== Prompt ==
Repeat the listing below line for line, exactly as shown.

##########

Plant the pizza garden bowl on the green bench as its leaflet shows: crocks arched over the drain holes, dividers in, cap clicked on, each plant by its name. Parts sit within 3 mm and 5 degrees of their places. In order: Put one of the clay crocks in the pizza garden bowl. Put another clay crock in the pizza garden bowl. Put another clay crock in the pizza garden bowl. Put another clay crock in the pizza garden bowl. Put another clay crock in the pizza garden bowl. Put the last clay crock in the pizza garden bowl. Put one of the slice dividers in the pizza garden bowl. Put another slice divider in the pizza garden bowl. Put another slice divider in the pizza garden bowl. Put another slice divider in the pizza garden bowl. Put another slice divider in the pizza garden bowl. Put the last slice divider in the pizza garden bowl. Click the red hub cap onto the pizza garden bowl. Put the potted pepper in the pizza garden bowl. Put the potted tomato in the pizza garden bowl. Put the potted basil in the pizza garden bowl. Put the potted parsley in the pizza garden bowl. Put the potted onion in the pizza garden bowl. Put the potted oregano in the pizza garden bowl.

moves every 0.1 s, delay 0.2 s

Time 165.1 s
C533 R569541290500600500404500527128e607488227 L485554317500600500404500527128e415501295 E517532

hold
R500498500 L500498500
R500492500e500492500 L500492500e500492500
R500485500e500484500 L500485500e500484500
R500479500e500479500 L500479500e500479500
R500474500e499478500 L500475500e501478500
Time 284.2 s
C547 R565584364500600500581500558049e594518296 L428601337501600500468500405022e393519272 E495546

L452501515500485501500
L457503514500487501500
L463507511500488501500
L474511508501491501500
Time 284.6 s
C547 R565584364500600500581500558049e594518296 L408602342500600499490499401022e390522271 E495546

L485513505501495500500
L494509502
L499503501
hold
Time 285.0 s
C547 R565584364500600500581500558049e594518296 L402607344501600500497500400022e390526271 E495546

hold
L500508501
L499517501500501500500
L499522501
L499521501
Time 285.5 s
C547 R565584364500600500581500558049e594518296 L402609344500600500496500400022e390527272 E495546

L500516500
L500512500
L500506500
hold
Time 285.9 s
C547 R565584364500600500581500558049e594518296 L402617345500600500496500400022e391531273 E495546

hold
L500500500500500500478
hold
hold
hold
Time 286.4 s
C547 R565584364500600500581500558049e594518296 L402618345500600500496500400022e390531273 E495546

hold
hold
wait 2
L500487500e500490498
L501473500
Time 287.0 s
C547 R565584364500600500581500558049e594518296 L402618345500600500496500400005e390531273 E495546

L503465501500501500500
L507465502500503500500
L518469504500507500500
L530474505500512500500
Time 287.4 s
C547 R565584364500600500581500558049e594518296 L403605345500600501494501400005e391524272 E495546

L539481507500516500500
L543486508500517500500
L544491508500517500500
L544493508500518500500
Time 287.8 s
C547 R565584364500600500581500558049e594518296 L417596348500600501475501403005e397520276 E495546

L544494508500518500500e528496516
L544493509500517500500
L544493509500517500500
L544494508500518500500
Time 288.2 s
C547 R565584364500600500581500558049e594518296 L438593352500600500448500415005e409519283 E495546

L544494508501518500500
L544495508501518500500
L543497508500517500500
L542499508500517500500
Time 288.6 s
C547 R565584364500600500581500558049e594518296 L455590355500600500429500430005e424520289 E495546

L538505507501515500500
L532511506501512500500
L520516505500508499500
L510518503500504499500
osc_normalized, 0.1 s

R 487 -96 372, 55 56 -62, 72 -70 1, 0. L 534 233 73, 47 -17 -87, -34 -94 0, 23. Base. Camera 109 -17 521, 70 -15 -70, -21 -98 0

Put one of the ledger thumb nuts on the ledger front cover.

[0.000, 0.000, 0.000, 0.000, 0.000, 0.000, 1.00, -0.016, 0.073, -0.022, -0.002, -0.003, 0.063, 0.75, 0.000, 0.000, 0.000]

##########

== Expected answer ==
Plant the pizza garden bowl on the green bench as its leaflet shows: crocks arched over the drain holes, dividers in, cap clicked on, each plant by its name. Parts sit within 3 mm and 5 degrees of their places. In order: Put one of the clay crocks in the pizza garden bowl. Put another clay crock in the pizza garden bowl. Put another clay crock in the pizza garden bowl. Put another clay crock in the pizza garden bowl. Put another clay crock in the pizza garden bowl. Put the last clay crock in the pizza garden bowl. Put one of the slice dividers in the pizza garden bowl. Put another slice divider in the pizza garden bowl. Put another slice divider in the pizza garden bowl. Put another slice divider in the pizza garden bowl. Put another slice divider in the pizza garden bowl. Put the last slice divider in the pizza garden bowl. Click the red hub cap onto the pizza garden bowl. Put the potted pepper in the pizza garden bowl. Put the potted tomato in the pizza garden bowl. Put the potted basil in the pizza garden bowl. Put the potted parsley in the pizza garden bowl. Put the potted onion in the pizza garden bowl. Put the potted oregano in the pizza garden bowl.

moves every 0.1 s, delay 0.2 s

Time 165.1 s
C533 R569541290500600500404500527128e607488227 L485554317500600500404500527128e415501295 E517532

hold
R500498500 L500498500
R500492500e500492500 L500492500e500492500
R500485500e500484500 L500485500e500484500
R500479500e500479500 L500479500e500479500
R500474500e499478500 L500475500e501478500
Time 284.2 s
C547 R565584364500600500581500558049e594518296 L428601337501600500468500405022e393519272 E495546

L452501515500485501500
L457503514500487501500
L463507511500488501500
L474511508501491501500
Time 284.6 s
C547 R565584364500600500581500558049e594518296 L408602342500600499490499401022e390522271 E495546

L485513505501495500500
L494509502
L499503501
hold
Time 285.0 s
C547 R565584364500600500581500558049e594518296 L402607344501600500497500400022e390526271 E495546

hold
L500508501
L499517501500501500500
L499522501
L499521501
Time 285.5 s
C547 R565584364500600500581500558049e594518296 L402609344500600500496500400022e390527272 E495546

L500516500
L500512500
L500506500
hold
Time 285.9 s
C547 R565584364500600500581500558049e594518296 L402617345500600500496500400022e391531273 E495546

hold
L500500500500500500478
hold
hold
hold
Time 286.4 s
C547 R565584364500600500581500558049e594518296 L402618345500600500496500400022e390531273 E495546

hold
hold
wait 2
L500487500e500490498
L501473500
Time 287.0 s
C547 R565584364500600500581500558049e594518296 L402618345500600500496500400005e390531273 E495546

L503465501500501500500
L507465502500503500500
L518469504500507500500
L530474505500512500500
Time 287.4 s
C547 R565584364500600500581500558049e594518296 L403605345500600501494501400005e391524272 E495546

L539481507500516500500
L543486508500517500500
L544491508500517500500
L544493508500518500500
Time 287.8 s
C547 R565584364500600500581500558049e594518296 L417596348500600501475501403005e397520276 E495546

L544494508500518500500e528496516
L544493509500517500500
L544493509500517500500
L544494508500518500500
Time 288.2 s
C547 R565584364500600500581500558049e594518296 L438593352500600500448500415005e409519283 E495546

L544494508501518500500
L544495508501518500500
L543497508500517500500
L542499508500517500500
Time 288.6 s
C547 R565584364500600500581500558049e594518296 L455590355500600500429500430005e424520289 E495546

L538505507501515500500
L532511506501512500500
L520516505500508499500
L510518503500504499500
osc_normalized, 0.1 s

R 487 -96 372, 55 56 -62, 72 -70 1, 0. L 534 233 73, 47 -17 -87, -34 -94 0, 23. Base. Camera 109 -17 521, 70 -15 -70, -21 -98 0

Put one of the ledger thumb nuts on the ledger front cover.

[0.000, 0.000, 0.000, 0.000, 0.000, 0.000, 1.00, -0.016, 0.073, -0.022, -0.002, -0.003, 0.063, 0.75, 0.000, 0.000, 0.000]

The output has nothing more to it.